The following circuit is commonly called a quadrature oscillator or a sine - cosine oscillator and may be built using almost any op-amp with reasonably high output current. An LM358 actually worked in this circuit, but only barely! A better choice would be an LM833 or any one of many higher current op-amps.

The two transistors generate Vcc/2 so that the current in the windings will reverse when the op-amps go high and low. They are not needed if a dual polarity power supply is used. Simply ground the windings that go to the emitters. A motor rated at 16.8 volts and 280 mA consumed only 30mA in the above circuit when unloaded. Try whatever stepper motor is available and adjust the power supply voltage for proper operation. Don't expect to get much torque from this circuit! For more drive capability connect two transistors to the op-amp outputs in the same manner as the Vcc/2 circuit above. Leave out the resistors and simply connect the two bases to the op-amp output. The two emitters connect together and to the motor winding.

The above circuit is all that is needed for many applications but the following circuit has a bit more flexibility.

In this circuit the 74HC74 directly drives the stepper motor for low power applications. The two flip-flops are alternately clocked to give the desired "follow-the-leader" pulse train. The 16.8 volt motor (1.8 degree step size) described above draws only 20 mA in this circuit and a tiny 15 degree step size, 12 volt motor only draws 30 mA. The unused inverters are wired to form a slow pulse generator which may be used to randomly change the direction of rotation.
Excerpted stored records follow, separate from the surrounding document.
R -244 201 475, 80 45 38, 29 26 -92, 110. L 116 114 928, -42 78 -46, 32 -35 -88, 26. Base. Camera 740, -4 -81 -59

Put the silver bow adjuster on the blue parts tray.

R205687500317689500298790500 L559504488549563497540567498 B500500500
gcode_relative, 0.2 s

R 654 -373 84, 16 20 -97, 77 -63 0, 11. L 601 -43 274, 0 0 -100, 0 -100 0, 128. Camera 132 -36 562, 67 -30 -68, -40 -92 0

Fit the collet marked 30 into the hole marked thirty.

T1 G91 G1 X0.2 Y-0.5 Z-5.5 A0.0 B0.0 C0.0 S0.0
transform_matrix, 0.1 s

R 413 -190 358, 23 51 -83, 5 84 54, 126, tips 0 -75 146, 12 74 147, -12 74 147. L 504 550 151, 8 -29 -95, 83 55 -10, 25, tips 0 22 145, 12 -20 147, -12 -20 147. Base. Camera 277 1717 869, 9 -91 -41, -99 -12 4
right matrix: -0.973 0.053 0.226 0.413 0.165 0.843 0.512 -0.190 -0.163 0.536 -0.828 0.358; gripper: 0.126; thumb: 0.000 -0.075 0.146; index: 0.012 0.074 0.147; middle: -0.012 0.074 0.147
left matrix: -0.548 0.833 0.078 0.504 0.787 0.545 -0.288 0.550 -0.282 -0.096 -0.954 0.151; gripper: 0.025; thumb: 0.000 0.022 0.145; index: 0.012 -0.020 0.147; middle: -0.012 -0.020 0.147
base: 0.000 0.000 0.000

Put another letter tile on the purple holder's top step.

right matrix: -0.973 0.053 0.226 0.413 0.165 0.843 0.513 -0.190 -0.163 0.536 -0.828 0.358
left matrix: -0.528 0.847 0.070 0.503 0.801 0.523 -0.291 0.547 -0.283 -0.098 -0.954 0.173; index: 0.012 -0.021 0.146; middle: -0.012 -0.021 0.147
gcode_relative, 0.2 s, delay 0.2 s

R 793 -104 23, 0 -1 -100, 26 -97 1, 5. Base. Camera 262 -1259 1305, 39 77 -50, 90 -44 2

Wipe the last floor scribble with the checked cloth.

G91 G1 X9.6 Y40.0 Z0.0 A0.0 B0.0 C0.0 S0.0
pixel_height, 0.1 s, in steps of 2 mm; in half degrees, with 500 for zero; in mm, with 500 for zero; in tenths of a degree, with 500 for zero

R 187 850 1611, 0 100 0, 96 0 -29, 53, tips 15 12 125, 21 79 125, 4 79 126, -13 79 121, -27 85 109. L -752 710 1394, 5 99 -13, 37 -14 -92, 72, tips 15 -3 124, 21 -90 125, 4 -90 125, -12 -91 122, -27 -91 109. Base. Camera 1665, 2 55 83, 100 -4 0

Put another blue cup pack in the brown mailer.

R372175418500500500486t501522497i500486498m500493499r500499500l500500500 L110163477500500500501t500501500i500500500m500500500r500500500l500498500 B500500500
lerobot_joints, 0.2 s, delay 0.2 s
Actually, the change of direction will often synchronize with the spin oscillator giving a back-and-forth action unless the oscillator frequency is just right. This change of direction will add interest to moving displays.

The circuit generates four control signals and adding circuitry for high power operation is fairly easy. If a center-tapped motor is used then the following connection will work:

You will need one of these circuits for each motor winding. If the motor doesn't have a center-tap then try the circuit below. The values are only representative and may vary depending upon the motor and transistor gain. No provisions are shown to protect against inductive kickback but small motors don't seem to generate much. However, some care may be required if larger motors and higher currents are used. Consider adding diodes from each motor winding to Vcc (the cathode goes to Vcc). Also, the 2N440Xs are only good for a few hundred milliamps so choose heftier transistors and use lower value resistors if higher motor currents are expected.

The flip-flop shown is an HC device and its power supply should be limited to 5 or 6 volts but the flip-flop could be a 4000 series device if driver transistors are added. The 4000 series devices cannot supply much current but they will run on +15 volts. Increase the resistors to 10k and use darlington transistors (or mosfets such as the VN10KM) in place of the NPNs shown.

 Here is a note sent in by Garin : I appreciate your experimenters internet home site for new electronics nuts.  A good source of a ready made "robot" stepper motor system is an old dot matrix computer printer.  Not only does it contain several motors, but it also has in it the electronics to drive them which can be interfaced to your control computer via the parallel port. Old manuals list control codes which can be translated into your application much faster and cheaper than designing your own system. In fact with the advent of color inkjet printers, many old dot matrix PC computer printer can be had for free. Hopefully this note will be of help.